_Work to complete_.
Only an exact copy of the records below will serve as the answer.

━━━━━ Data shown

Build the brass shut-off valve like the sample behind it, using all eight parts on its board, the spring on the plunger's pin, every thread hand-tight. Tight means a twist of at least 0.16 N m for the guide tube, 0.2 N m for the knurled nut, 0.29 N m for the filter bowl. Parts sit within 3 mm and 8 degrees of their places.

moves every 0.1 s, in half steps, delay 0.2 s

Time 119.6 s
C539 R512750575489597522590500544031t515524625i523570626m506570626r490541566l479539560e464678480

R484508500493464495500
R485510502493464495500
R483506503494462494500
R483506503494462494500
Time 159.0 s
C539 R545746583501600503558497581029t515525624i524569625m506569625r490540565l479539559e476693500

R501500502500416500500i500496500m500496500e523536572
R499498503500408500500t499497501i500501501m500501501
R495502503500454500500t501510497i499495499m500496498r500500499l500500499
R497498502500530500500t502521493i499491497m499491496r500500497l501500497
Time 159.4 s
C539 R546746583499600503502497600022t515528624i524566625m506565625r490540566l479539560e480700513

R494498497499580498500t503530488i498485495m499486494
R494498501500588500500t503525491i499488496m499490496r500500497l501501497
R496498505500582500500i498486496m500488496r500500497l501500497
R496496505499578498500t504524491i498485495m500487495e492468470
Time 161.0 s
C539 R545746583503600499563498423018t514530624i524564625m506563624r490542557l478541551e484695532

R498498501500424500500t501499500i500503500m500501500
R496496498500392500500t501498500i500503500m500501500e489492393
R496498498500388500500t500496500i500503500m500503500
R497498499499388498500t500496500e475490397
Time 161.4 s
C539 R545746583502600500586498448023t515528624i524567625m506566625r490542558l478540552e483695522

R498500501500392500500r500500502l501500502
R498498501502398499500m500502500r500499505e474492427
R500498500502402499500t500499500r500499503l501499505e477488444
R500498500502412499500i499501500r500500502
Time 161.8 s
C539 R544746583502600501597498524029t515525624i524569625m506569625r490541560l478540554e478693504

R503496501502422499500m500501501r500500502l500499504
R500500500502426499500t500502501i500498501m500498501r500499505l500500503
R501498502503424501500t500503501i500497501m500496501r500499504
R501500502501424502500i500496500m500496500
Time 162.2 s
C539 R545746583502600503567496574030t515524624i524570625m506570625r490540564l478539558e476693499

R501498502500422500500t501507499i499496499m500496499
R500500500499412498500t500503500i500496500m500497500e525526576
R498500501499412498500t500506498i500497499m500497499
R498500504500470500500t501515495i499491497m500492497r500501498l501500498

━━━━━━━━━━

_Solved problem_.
Build the brass shut-off valve like the sample behind it, using all eight parts on its board, the spring on the plunger's pin, every thread hand-tight. Tight means a twist of at least 0.16 N m for the guide tube, 0.2 N m for the knurled nut, 0.29 N m for the filter bowl. Parts sit within 3 mm and 8 degrees of their places.

moves every 0.1 s, in half steps, delay 0.2 s

Time 119.6 s
C539 R512750575489597522590500544031t515524625i523570626m506570626r490541566l479539560e464678480

R484508500493464495500
R485510502493464495500
R483506503494462494500
R483506503494462494500
Time 159.0 s
C539 R545746583501600503558497581029t515525624i524569625m506569625r490540565l479539559e476693500

R501500502500416500500i500496500m500496500e523536572
R499498503500408500500t499497501i500501501m500501501
R495502503500454500500t501510497i499495499m500496498r500500499l500500499
R497498502500530500500t502521493i499491497m499491496r500500497l501500497
Time 159.4 s
C539 R546746583499600503502497600022t515528624i524566625m506565625r490540566l479539560e480700513

R494498497499580498500t503530488i498485495m499486494
R494498501500588500500t503525491i499488496m499490496r500500497l501501497
R496498505500582500500i498486496m500488496r500500497l501500497
R496496505499578498500t504524491i498485495m500487495e492468470
Time 161.0 s
C539 R545746583503600499563498423018t514530624i524564625m506563624r490542557l478541551e484695532

R498498501500424500500t501499500i500503500m500501500
R496496498500392500500t501498500i500503500m500501500e489492393
R496498498500388500500t500496500i500503500m500503500
R497498499499388498500t500496500e475490397
Time 161.4 s
C539 R545746583502600500586498448023t515528624i524567625m506566625r490542558l478540552e483695522

R498500501500392500500r500500502l501500502
R498498501502398499500m500502500r500499505e474492427
R500498500502402499500t500499500r500499503l501499505e477488444
R500498500502412499500i499501500r500500502
Time 161.8 s
C539 R544746583502600501597498524029t515525624i524569625m506569625r490541560l478540554e478693504

R503496501502422499500m500501501r500500502l500499504
R500500500502426499500t500502501i500498501m500498501r500499505l500500503
R501498502503424501500t500503501i500497501m500496501r500499504
R501500502501424502500i500496500m500496500
Time 162.2 s
C539 R545746583502600503567496574030t515524624i524570625m506570625r490540564l478539558e476693499

R501498502500422500500t501507499i499496499m500496499
R500500500499412498500t500503500i500496500m500497500e525526576
R498500501499412498500t500506498i500497499m500497499
R498500504500470500500t501515495i499491497m500492497r500501498l501500498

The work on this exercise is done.